Read more: Synod condemns violence against civilians in Israel and Gaza

My grandmother is not the only Nana who has been passing down her house key to her children and grandchildren. Millions of Palestinian grandmothers joined in this ritual of passing the key down. The house key became a symbol of Palestinian resistance and quest for justice. At the entrance of many refugee camps in West Bank and Gaza, a large key greets the residents and guests. Our Nakba memorial events feature the house key. For us the key is the truth. The key is testament to our ownership to the homes and land we have been dispossessed of. The truth is the key and the key is that truth. 

Therefore, the events of 7 October 2023 cannot be seen as isolated. It was a horror day and the loss of innocent lives and destruction should be condemned.
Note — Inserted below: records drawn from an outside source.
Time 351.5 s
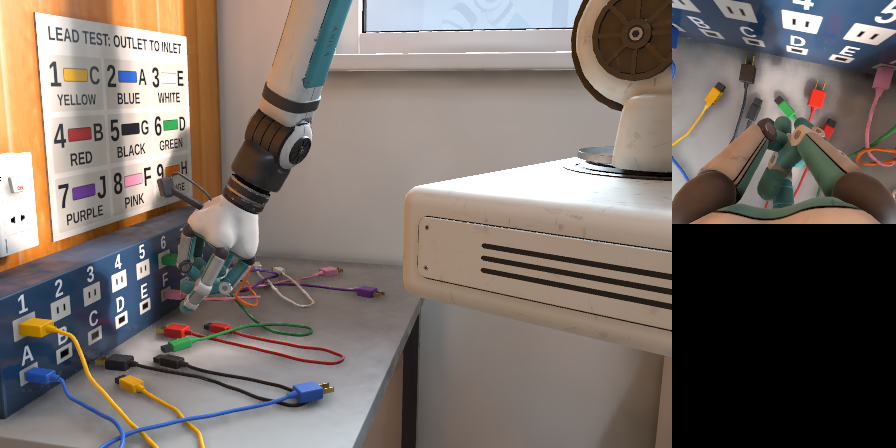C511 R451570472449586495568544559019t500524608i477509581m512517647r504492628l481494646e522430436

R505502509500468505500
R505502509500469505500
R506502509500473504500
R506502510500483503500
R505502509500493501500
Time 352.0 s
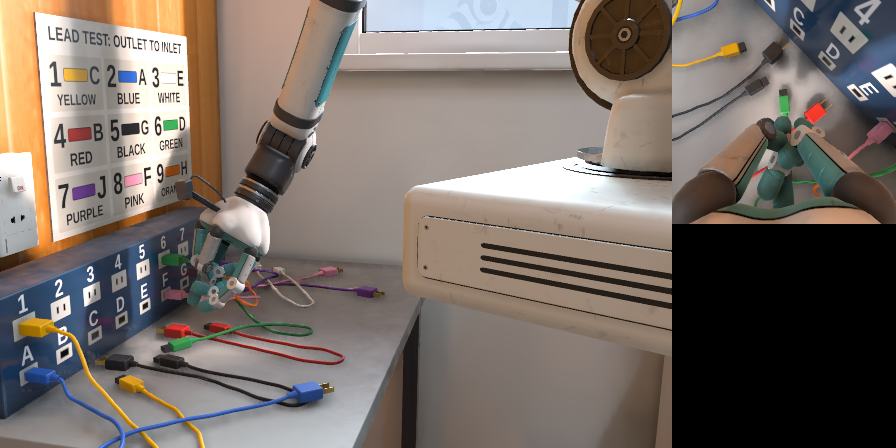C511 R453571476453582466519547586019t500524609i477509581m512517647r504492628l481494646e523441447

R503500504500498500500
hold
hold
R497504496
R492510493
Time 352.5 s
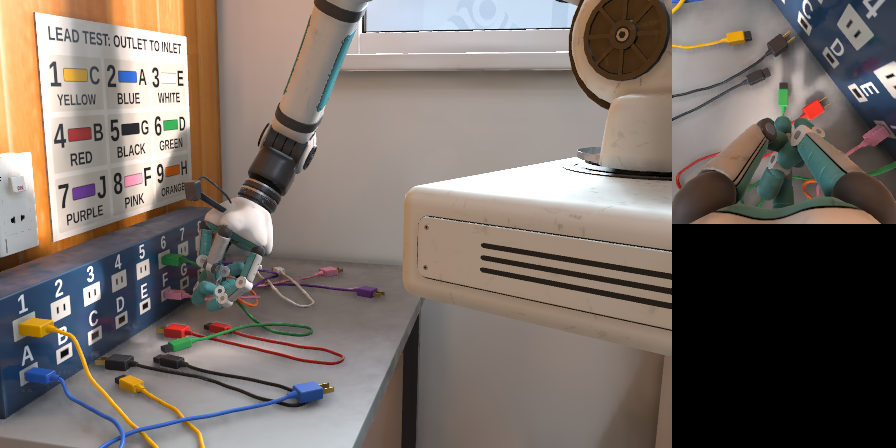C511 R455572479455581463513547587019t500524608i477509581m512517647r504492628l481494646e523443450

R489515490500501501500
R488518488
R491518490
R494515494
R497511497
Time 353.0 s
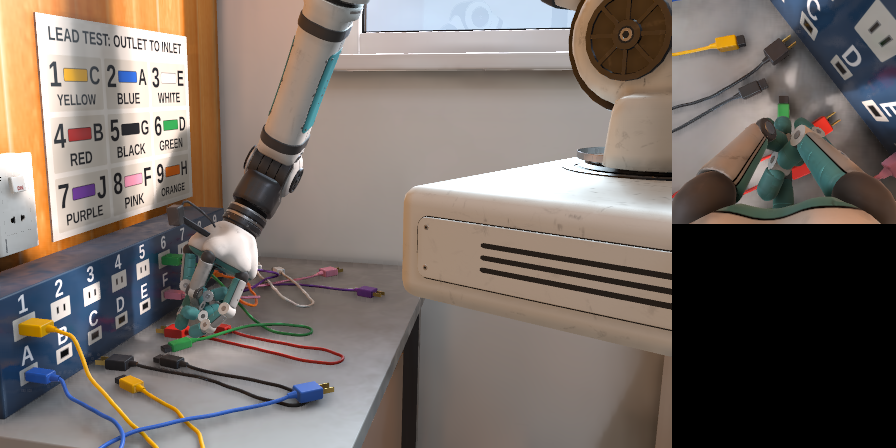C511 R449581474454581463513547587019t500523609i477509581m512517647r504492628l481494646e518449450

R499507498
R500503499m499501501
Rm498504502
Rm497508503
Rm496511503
The 75 years of repression, dispossession and persecution has climaxed in 2023. And this injustice cannot be ignored. The sacrifice has been too immense. The international community needs to be fair to the Palestinian people.

Two months into this war and a ceasefire has not occurred. More than 20,000 Palestinians have died most of them women and children and over 52,000 injured, maimed and burnt. Much of Gaza is now destroyed. Infrastructure, schools, hospitals, bakeries, mosques, churches, homes, office buildings, shops, restaurants, universities. The aggression of the Israeli government should be condemned. This is a war crime and the perpetrators need to be prosecuted.

Read more: Christians condemn bombing of Gaza Anglican hospital

Our families in Gaza’s two churches – Saint Porphyrius Orthodox church and the Holy Family Catholic church – have been sheltering since the first week of the war. They lost their homes and businesses to the bombardments early in the war. We have been in contact with them hearing one tragic story after another. The bombing of the Orthodox church killed 20 distant relatives, whole families (mum dad and children) and injured 18 family members. The Catholic Church compound housing the injured and disabled was shelled by Israeli tanks last week making it uninhabitable. Mum Nahida Anton and daughter Samar Anton were killed by an Israeli sniper, and seven people were injured my cousin’s husband.

This war has been traumatising for us. Our Palestinian Christian community and the Palestinian Muslims lost immensely dear life and country. We cannot fathom the extent of the bombing. It’s gone beyond self defence and is an act of revenge, mainly on defenceless refugees. They are now made refugees for the seventh time.

Once you see the dispossession since 1948 to 2023, you cannot unsee it. The “conflict” is a front of land grabs and ethnic cleansing.

Christmas is a few days away. I have not listened to Christmas songs and didn’t watch Christmas movies as I usually do. This Christmas we are mourning death and destruction. Our community has been praying for peace on Zoom every night. We are finding solace and strength in Jesus Christ, so that we can find the courage to choose love and peace over the hatred, revenge, anger, and pain that have gripped all of us, be we Palestinians, Israelis, Jews, Muslims or Christians.

Despite the pain of death and destruction, each of us must confront the shadow of injustice and make a personal commitment to justice, striving for peace, equality, and reconciliation.

“Blessed are the peacemakers, for they shall be called the children of God.”

Palestinian Christians in Australia pray for peace nightly at 9pm via Zoom.

Suzan was born in Jerusalem and grew up listening to Nakba stories in occupied Ramallah. She is the President of Palestinian Christians in Australia and is an accountant and financial strategist.